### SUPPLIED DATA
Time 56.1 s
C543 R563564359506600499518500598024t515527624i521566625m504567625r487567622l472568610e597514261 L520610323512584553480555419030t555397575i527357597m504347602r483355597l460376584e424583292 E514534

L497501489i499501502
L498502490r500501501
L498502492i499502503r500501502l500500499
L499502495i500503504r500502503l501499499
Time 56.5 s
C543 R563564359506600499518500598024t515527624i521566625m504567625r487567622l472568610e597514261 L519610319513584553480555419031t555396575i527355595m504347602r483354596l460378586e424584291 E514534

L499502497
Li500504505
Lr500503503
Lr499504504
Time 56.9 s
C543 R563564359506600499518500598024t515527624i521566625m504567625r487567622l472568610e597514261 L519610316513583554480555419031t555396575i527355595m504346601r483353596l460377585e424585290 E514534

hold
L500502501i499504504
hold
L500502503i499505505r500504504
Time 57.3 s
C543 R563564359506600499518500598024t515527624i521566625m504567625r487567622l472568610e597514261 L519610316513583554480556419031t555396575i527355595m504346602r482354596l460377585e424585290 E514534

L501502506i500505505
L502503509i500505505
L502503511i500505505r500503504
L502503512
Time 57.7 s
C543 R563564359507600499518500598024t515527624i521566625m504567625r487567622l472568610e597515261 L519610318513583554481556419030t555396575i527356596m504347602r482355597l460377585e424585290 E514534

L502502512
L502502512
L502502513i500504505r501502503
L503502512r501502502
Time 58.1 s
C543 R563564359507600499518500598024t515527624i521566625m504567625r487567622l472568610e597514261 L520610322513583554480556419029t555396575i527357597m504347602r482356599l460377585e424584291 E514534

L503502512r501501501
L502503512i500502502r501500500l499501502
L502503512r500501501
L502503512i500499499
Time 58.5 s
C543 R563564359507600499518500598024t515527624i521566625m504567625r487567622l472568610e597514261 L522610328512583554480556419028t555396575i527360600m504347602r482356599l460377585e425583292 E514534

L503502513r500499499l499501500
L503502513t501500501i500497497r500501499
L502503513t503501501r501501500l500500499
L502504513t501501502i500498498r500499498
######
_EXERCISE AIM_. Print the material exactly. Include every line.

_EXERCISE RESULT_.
Time 56.1 s
C543 R563564359506600499518500598024t515527624i521566625m504567625r487567622l472568610e597514261 L520610323512584553480555419030t555397575i527357597m504347602r483355597l460376584e424583292 E514534

L497501489i499501502
L498502490r500501501
L498502492i499502503r500501502l500500499
L499502495i500503504r500502503l501499499
Time 56.5 s
C543 R563564359506600499518500598024t515527624i521566625m504567625r487567622l472568610e597514261 L519610319513584553480555419031t555396575i527355595m504347602r483354596l460378586e424584291 E514534

L499502497
Li500504505
Lr500503503
Lr499504504
Time 56.9 s
C543 R563564359506600499518500598024t515527624i521566625m504567625r487567622l472568610e597514261 L519610316513583554480555419031t555396575i527355595m504346601r483353596l460377585e424585290 E514534

hold
L500502501i499504504
hold
L500502503i499505505r500504504
Time 57.3 s
C543 R563564359506600499518500598024t515527624i521566625m504567625r487567622l472568610e597514261 L519610316513583554480556419031t555396575i527355595m504346602r482354596l460377585e424585290 E514534

L501502506i500505505
L502503509i500505505
L502503511i500505505r500503504
L502503512
Time 57.7 s
C543 R563564359507600499518500598024t515527624i521566625m504567625r487567622l472568610e597515261 L519610318513583554481556419030t555396575i527356596m504347602r482355597l460377585e424585290 E514534

L502502512
L502502512
L502502513i500504505r501502503
L503502512r501502502
Time 58.1 s
C543 R563564359507600499518500598024t515527624i521566625m504567625r487567622l472568610e597514261 L520610322513583554480556419029t555396575i527357597m504347602r482356599l460377585e424584291 E514534

L503502512r501501501
L502503512i500502502r501500500l499501502
L502503512r500501501
L502503512i500499499
Time 58.5 s
C543 R563564359507600499518500598024t515527624i521566625m504567625r487567622l472568610e597514261 L522610328512583554480556419028t555396575i527360600m504347602r482356599l460377585e425583292 E514534

L503502513r500499499l499501500
L503502513t501500501i500497497r500501499
L502503513t503501501r501501500l500500499
L502504513t501501502i500498498r500499498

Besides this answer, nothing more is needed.